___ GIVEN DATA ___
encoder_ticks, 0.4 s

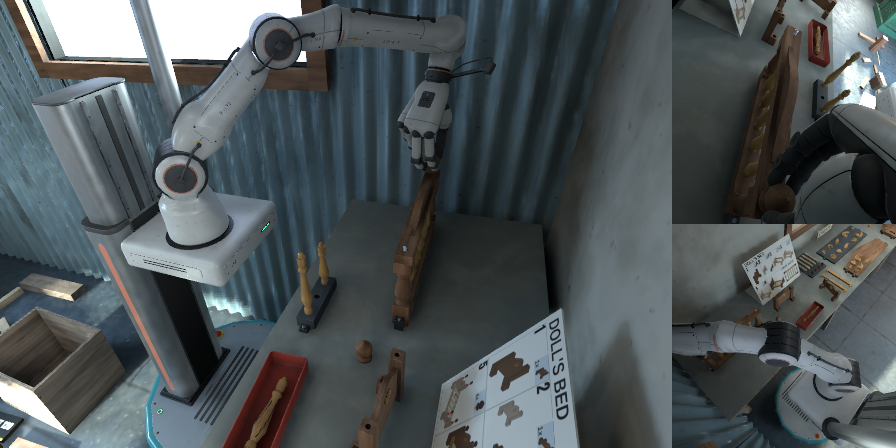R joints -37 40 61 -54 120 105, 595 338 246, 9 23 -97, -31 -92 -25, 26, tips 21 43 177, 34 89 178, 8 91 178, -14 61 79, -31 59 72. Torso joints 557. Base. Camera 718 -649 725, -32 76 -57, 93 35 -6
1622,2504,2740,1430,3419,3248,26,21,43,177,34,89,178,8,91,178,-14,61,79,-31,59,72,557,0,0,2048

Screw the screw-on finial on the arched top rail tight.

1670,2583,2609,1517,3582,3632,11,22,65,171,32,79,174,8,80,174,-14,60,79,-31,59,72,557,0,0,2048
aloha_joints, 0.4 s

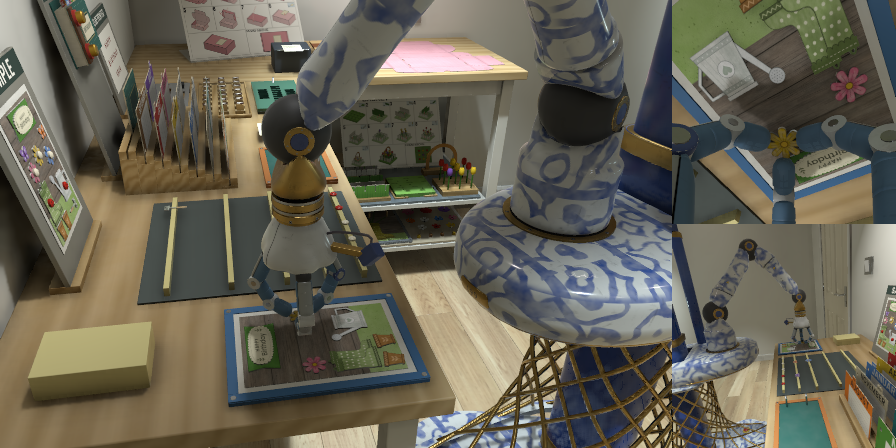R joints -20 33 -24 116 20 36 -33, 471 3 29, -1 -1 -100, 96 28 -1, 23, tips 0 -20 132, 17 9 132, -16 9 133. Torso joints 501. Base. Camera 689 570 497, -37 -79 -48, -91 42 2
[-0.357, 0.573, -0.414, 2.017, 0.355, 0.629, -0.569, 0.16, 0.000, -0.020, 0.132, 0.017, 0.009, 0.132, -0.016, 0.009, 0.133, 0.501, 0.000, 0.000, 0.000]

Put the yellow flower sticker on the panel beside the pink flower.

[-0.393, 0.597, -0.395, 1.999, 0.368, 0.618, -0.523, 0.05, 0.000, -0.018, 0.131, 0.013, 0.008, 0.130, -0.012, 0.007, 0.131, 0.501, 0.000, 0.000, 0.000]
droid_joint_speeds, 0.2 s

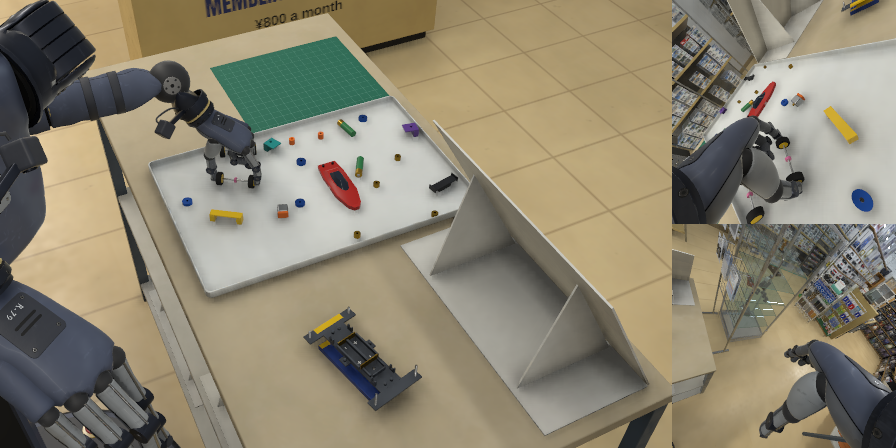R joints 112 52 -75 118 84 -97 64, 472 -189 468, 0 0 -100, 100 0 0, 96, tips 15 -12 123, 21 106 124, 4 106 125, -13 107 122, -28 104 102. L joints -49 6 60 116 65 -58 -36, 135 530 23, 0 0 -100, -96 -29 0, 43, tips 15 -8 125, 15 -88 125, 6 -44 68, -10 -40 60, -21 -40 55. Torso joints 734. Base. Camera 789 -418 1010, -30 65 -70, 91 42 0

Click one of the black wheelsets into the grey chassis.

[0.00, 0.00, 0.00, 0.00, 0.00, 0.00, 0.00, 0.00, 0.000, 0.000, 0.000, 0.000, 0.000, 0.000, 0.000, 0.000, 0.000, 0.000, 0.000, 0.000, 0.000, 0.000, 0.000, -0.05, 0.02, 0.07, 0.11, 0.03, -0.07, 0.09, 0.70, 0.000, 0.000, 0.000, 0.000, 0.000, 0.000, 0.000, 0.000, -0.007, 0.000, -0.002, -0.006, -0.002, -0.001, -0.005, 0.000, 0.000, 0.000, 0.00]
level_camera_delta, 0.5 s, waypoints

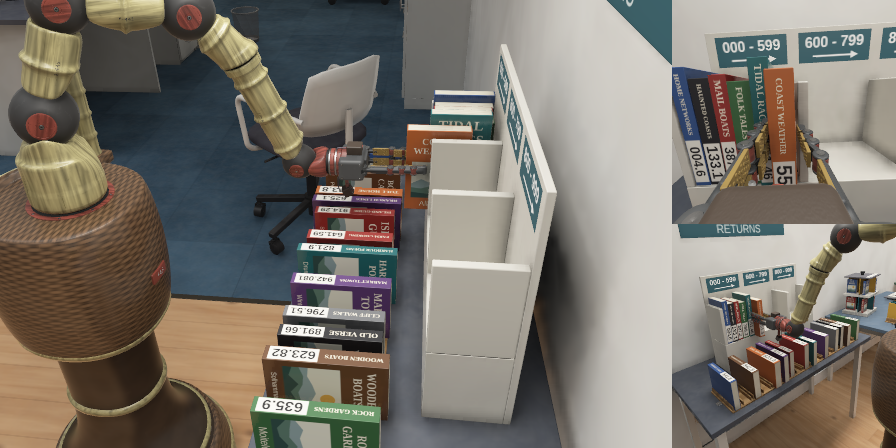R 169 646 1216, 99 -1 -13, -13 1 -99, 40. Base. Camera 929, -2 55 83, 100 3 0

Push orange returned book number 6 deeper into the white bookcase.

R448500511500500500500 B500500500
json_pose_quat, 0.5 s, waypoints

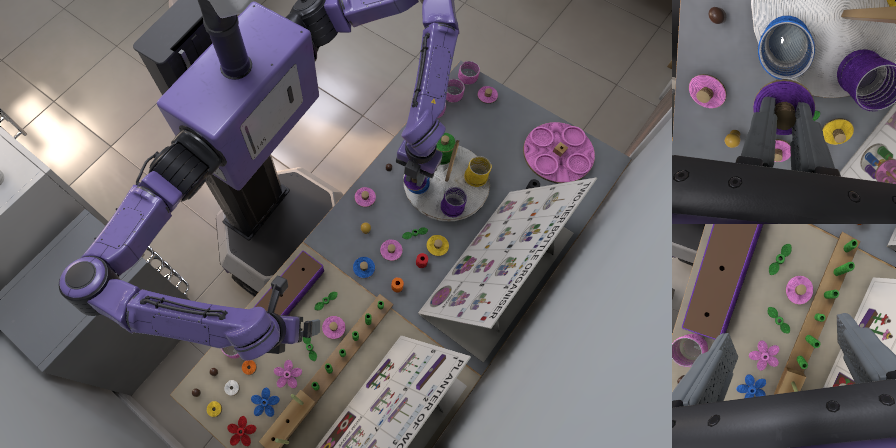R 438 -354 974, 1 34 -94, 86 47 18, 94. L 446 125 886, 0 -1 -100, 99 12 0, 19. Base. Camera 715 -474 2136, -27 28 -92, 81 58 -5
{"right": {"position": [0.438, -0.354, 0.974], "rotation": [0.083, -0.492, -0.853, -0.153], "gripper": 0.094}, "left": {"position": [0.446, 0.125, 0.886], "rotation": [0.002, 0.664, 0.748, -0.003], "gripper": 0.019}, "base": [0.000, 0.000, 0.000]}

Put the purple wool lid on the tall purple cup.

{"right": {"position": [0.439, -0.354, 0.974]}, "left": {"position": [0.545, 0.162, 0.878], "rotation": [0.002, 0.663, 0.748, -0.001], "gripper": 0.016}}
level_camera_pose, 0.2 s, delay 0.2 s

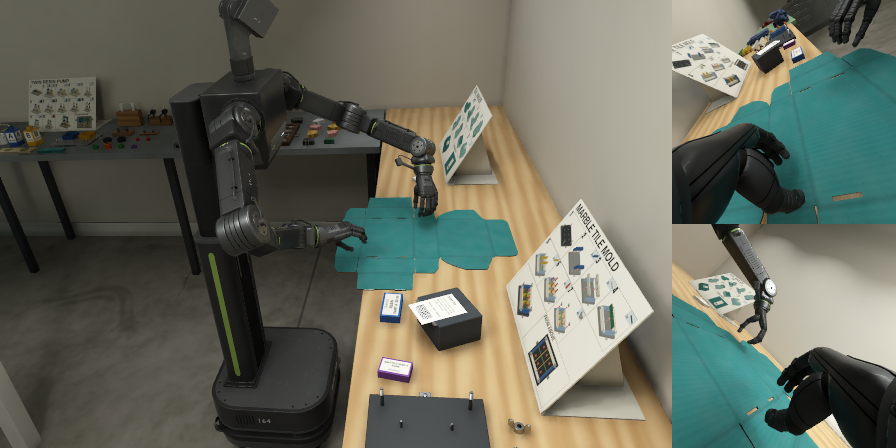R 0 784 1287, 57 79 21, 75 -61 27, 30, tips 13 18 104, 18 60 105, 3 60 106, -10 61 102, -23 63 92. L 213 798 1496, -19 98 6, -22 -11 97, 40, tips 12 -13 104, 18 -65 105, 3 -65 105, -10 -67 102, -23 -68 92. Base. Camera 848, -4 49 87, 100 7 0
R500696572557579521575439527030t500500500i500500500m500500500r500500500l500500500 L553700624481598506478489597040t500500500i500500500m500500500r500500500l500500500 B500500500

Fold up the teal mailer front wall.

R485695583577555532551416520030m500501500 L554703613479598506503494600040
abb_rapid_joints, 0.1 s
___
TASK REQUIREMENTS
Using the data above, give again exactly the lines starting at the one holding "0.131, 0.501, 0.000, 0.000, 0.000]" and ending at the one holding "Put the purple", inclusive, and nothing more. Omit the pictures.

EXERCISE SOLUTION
[-0.393, 0.597, -0.395, 1.999, 0.368, 0.618, -0.523, 0.05, 0.000, -0.018, 0.131, 0.013, 0.008, 0.130, -0.012, 0.007, 0.131, 0.501, 0.000, 0.000, 0.000]
droid_joint_speeds, 0.2 s

R joints 112 52 -75 118 84 -97 64, 472 -189 468, 0 0 -100, 100 0 0, 96, tips 15 -12 123, 21 106 124, 4 106 125, -13 107 122, -28 104 102. L joints -49 6 60 116 65 -58 -36, 135 530 23, 0 0 -100, -96 -29 0, 43, tips 15 -8 125, 15 -88 125, 6 -44 68, -10 -40 60, -21 -40 55. Torso joints 734. Base. Camera 789 -418 1010, -30 65 -70, 91 42 0

Click one of the black wheelsets into the grey chassis.

[0.00, 0.00, 0.00, 0.00, 0.00, 0.00, 0.00, 0.00, 0.000, 0.000, 0.000, 0.000, 0.000, 0.000, 0.000, 0.000, 0.000, 0.000, 0.000, 0.000, 0.000, 0.000, 0.000, -0.05, 0.02, 0.07, 0.11, 0.03, -0.07, 0.09, 0.70, 0.000, 0.000, 0.000, 0.000, 0.000, 0.000, 0.000, 0.000, -0.007, 0.000, -0.002, -0.006, -0.002, -0.001, -0.005, 0.000, 0.000, 0.000, 0.00]
level_camera_delta, 0.5 s, waypoints

R 169 646 1216, 99 -1 -13, -13 1 -99, 40. Base. Camera 929, -2 55 83, 100 3 0

Push orange returned book number 6 deeper into the white bookcase.

R448500511500500500500 B500500500
json_pose_quat, 0.5 s, waypoints

R 438 -354 974, 1 34 -94, 86 47 18, 94. L 446 125 886, 0 -1 -100, 99 12 0, 19. Base. Camera 715 -474 2136, -27 28 -92, 81 58 -5
{"right": {"position": [0.438, -0.354, 0.974], "rotation": [0.083, -0.492, -0.853, -0.153], "gripper": 0.094}, "left": {"position": [0.446, 0.125, 0.886], "rotation": [0.002, 0.664, 0.748, -0.003], "gripper": 0.019}, "base": [0.000, 0.000, 0.000]}

Put the purple wool lid on the tall purple cup.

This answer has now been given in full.